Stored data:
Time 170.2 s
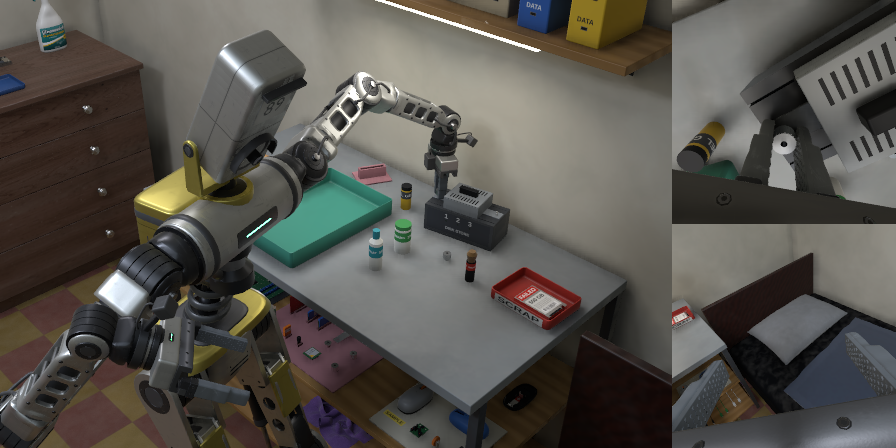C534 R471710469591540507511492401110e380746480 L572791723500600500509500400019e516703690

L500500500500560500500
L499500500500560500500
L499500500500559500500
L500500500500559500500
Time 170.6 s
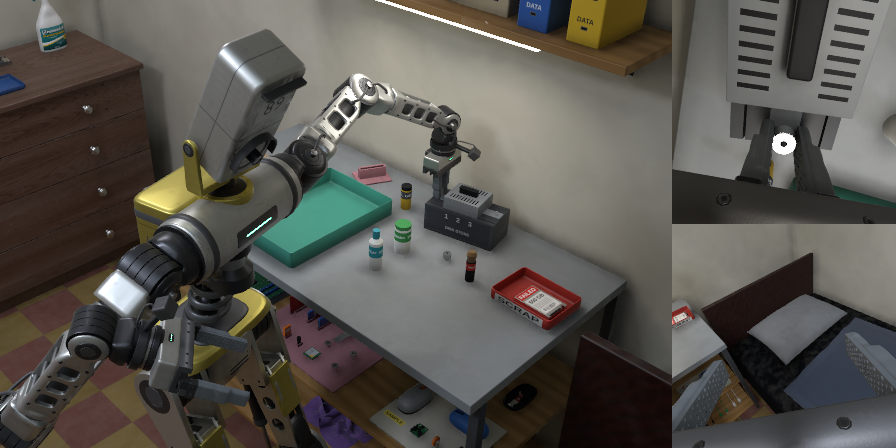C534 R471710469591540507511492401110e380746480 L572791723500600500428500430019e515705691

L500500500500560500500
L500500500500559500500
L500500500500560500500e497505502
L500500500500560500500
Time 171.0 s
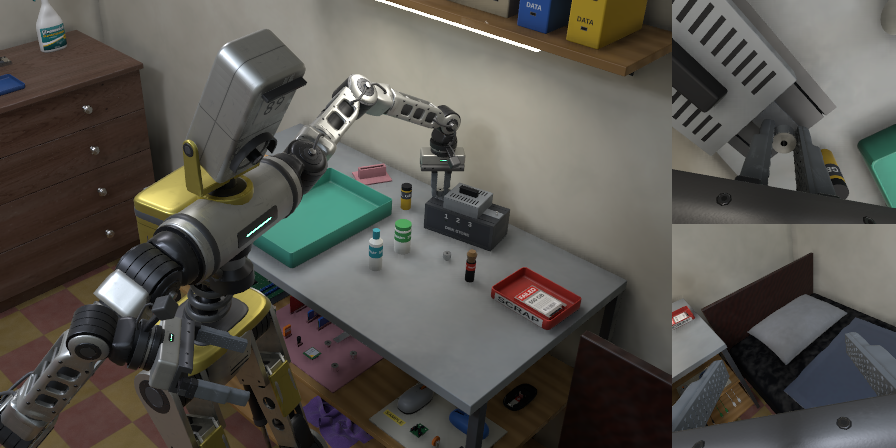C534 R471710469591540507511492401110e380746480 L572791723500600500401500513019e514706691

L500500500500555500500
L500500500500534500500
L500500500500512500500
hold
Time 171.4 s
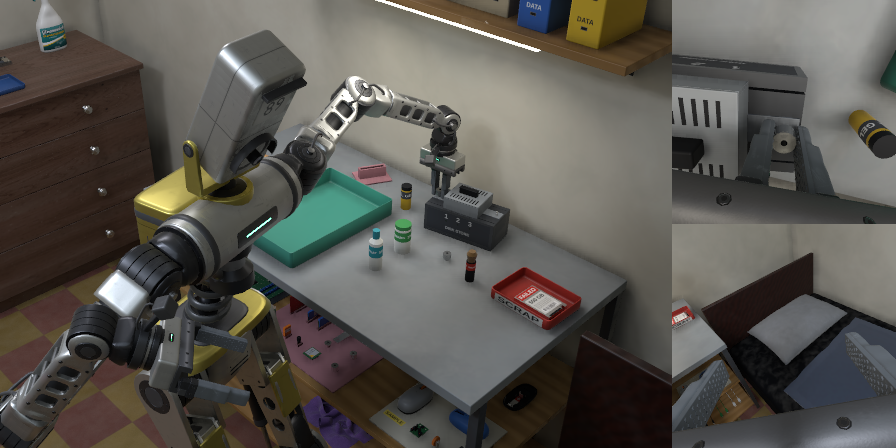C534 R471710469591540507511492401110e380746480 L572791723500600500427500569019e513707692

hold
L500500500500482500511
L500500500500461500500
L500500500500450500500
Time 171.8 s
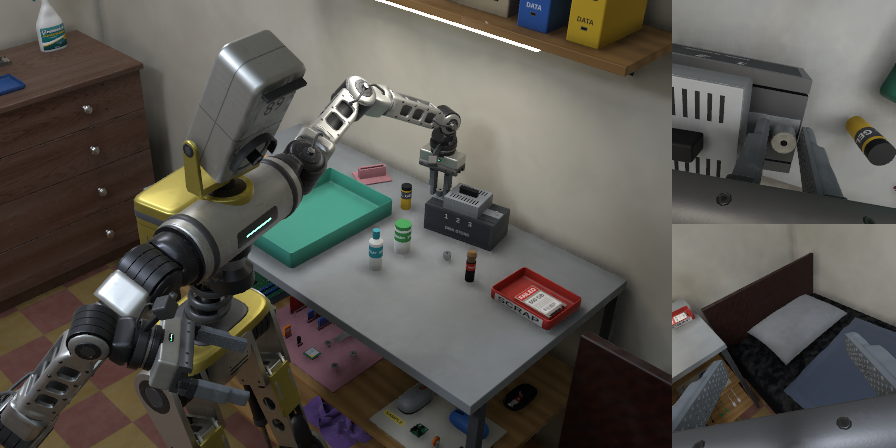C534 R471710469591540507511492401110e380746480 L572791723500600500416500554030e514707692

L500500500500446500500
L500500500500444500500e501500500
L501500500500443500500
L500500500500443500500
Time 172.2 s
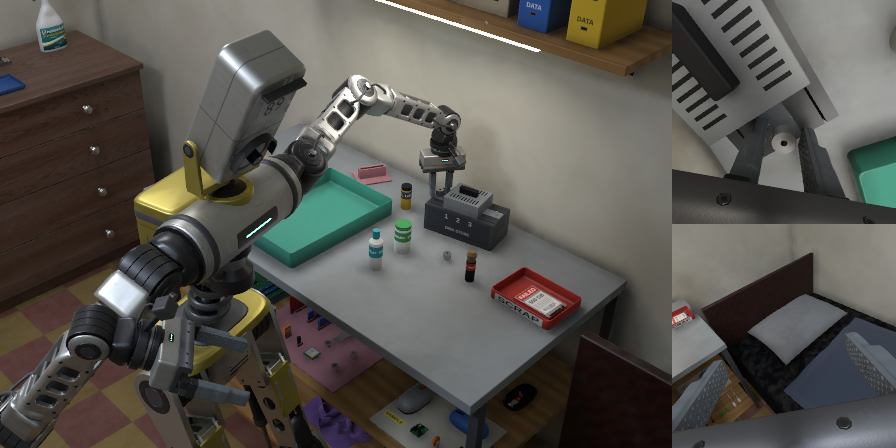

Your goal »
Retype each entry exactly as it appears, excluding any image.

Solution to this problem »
Time 170.2 s
C534 R471710469591540507511492401110e380746480 L572791723500600500509500400019e516703690

L500500500500560500500
L499500500500560500500
L499500500500559500500
L500500500500559500500
Time 170.6 s
C534 R471710469591540507511492401110e380746480 L572791723500600500428500430019e515705691

L500500500500560500500
L500500500500559500500
L500500500500560500500e497505502
L500500500500560500500
Time 171.0 s
C534 R471710469591540507511492401110e380746480 L572791723500600500401500513019e514706691

L500500500500555500500
L500500500500534500500
L500500500500512500500
hold
Time 171.4 s
C534 R471710469591540507511492401110e380746480 L572791723500600500427500569019e513707692

hold
L500500500500482500511
L500500500500461500500
L500500500500450500500
Time 171.8 s
C534 R471710469591540507511492401110e380746480 L572791723500600500416500554030e514707692

L500500500500446500500
L500500500500444500500e501500500
L501500500500443500500
L500500500500443500500
Time 172.2 s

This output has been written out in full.